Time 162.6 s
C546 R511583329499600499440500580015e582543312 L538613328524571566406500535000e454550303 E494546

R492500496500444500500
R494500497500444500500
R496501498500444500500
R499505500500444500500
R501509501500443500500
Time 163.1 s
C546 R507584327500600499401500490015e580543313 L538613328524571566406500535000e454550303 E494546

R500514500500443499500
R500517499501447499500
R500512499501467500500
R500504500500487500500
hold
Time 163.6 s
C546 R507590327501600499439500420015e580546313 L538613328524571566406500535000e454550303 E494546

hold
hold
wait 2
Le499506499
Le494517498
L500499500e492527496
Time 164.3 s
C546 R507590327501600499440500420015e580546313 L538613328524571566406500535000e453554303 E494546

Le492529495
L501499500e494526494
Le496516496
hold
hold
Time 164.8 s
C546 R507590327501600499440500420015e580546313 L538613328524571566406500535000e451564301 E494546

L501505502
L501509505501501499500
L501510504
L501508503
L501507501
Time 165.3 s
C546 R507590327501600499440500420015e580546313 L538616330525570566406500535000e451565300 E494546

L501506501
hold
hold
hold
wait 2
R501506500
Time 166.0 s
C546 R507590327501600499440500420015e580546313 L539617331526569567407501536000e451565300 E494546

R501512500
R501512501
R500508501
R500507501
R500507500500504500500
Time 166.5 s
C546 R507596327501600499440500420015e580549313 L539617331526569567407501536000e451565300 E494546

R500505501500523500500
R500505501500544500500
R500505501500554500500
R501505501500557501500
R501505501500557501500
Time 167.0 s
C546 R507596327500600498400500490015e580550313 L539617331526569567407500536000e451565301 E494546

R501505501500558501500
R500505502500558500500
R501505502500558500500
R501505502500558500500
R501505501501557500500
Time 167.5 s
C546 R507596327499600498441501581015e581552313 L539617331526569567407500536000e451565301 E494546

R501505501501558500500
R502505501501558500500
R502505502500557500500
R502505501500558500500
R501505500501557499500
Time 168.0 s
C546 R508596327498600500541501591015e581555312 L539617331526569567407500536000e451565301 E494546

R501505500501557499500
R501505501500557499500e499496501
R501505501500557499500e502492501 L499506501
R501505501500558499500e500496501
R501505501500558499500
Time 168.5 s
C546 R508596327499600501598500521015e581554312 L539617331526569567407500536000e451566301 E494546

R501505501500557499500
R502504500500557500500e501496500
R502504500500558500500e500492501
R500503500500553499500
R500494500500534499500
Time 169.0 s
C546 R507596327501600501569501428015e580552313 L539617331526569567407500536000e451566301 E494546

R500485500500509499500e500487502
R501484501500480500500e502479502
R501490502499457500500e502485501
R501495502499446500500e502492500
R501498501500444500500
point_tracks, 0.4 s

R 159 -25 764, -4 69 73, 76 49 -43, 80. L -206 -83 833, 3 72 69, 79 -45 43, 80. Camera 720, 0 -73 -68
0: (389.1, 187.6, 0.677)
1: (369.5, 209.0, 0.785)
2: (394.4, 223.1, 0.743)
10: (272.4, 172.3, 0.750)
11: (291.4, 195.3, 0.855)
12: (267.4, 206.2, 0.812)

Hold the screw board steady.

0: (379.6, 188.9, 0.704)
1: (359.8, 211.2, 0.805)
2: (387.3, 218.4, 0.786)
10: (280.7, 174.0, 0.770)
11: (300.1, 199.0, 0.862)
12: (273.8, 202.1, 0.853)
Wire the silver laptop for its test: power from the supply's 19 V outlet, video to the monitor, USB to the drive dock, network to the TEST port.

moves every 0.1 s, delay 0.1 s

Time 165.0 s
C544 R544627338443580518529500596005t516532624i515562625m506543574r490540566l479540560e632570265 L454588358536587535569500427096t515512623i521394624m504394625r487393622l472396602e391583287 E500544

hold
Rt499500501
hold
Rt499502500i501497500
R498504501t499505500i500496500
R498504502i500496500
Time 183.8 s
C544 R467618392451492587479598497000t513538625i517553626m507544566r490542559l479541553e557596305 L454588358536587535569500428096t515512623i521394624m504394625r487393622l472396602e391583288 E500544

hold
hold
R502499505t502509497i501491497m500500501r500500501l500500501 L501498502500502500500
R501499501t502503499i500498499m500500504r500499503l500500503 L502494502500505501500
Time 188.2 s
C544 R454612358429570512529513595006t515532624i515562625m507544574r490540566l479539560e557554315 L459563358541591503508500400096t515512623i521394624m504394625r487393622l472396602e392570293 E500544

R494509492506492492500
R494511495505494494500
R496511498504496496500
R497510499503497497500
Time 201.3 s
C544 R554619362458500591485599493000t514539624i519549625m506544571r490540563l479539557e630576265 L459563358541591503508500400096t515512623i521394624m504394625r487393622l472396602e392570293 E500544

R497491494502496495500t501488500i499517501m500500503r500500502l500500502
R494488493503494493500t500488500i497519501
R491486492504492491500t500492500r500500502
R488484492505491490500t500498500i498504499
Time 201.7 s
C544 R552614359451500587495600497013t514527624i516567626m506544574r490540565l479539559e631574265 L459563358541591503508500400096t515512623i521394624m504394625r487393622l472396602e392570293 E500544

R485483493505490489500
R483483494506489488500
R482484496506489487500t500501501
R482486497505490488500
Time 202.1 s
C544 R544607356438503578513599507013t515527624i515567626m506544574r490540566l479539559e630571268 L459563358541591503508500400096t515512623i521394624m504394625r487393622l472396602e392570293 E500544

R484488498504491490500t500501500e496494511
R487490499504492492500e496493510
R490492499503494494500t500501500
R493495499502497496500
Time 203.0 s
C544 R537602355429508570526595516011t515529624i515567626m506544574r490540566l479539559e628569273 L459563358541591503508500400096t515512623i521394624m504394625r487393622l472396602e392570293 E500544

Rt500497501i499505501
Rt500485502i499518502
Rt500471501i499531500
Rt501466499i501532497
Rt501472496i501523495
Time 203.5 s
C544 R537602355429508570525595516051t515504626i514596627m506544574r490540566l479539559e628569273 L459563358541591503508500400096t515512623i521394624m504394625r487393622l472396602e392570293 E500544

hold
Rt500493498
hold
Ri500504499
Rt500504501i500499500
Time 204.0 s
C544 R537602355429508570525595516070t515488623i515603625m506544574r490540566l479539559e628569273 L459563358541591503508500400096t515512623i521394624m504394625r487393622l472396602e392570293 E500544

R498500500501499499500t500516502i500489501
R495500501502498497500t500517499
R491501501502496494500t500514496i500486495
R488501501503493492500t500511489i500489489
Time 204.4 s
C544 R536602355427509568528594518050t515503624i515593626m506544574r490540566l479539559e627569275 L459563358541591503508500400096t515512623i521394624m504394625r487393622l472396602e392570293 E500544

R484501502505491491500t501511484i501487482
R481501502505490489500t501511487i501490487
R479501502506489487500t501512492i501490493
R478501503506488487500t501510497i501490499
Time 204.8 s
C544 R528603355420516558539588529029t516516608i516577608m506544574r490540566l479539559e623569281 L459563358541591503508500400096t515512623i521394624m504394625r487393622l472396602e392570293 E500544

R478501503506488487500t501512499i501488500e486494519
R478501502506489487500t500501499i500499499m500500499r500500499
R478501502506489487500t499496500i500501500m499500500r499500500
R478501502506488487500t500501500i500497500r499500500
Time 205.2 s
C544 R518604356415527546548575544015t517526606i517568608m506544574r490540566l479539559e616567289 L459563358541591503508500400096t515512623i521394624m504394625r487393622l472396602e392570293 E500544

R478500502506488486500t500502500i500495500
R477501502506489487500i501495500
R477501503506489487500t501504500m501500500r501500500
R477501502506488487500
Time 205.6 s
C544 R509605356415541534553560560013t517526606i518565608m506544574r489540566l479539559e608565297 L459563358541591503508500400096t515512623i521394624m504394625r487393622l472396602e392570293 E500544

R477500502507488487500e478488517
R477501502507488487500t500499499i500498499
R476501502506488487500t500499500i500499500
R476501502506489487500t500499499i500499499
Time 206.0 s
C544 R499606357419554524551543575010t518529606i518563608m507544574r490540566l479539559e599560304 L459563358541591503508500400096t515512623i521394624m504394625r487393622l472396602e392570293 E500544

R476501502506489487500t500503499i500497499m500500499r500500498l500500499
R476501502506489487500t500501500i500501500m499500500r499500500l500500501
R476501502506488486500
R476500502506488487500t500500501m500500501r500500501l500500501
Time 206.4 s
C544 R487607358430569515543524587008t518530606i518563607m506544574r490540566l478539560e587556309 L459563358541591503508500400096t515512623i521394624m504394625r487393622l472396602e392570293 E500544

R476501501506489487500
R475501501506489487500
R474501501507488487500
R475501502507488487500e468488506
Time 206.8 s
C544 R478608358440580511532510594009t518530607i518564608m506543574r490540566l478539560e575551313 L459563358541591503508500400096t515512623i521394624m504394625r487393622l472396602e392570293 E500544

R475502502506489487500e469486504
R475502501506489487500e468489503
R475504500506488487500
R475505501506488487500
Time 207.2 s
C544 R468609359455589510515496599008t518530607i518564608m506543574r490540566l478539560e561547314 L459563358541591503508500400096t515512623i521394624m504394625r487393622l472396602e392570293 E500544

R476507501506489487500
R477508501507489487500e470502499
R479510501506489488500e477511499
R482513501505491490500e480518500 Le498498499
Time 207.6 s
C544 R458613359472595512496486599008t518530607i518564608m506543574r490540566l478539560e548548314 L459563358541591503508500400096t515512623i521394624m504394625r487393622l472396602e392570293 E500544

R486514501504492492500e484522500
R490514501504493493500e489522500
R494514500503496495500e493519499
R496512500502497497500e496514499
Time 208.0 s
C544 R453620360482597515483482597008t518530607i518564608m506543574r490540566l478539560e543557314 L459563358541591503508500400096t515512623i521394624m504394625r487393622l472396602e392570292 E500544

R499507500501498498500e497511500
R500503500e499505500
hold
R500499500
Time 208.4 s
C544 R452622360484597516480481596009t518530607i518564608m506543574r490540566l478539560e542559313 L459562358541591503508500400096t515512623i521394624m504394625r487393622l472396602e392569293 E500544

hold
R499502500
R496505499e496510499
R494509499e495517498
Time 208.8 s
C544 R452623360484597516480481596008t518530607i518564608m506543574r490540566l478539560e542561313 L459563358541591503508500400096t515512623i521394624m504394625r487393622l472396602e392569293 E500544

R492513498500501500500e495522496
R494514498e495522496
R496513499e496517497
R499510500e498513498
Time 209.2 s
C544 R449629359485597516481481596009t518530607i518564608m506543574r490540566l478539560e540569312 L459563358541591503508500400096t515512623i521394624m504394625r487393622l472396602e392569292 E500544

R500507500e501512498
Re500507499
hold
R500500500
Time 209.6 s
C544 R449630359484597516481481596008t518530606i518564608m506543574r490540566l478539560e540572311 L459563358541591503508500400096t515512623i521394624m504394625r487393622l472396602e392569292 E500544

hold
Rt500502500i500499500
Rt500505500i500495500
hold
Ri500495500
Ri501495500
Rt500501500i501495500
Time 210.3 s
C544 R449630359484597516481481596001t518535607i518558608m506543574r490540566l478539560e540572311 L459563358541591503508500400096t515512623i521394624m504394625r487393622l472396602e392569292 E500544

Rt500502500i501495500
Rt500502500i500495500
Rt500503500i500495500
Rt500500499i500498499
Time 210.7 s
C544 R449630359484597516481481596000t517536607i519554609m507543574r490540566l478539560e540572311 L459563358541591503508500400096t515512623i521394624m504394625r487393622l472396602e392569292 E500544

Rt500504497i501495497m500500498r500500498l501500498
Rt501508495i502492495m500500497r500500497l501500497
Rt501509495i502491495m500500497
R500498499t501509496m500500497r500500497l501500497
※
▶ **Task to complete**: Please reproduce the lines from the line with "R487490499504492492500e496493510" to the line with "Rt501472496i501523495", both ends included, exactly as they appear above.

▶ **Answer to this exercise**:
R487490499504492492500e496493510
R490492499503494494500t500501500
R493495499502497496500
Time 203.0 s
C544 R537602355429508570526595516011t515529624i515567626m506544574r490540566l479539559e628569273 L459563358541591503508500400096t515512623i521394624m504394625r487393622l472396602e392570293 E500544

Rt500497501i499505501
Rt500485502i499518502
Rt500471501i499531500
Rt501466499i501532497
Rt501472496i501523495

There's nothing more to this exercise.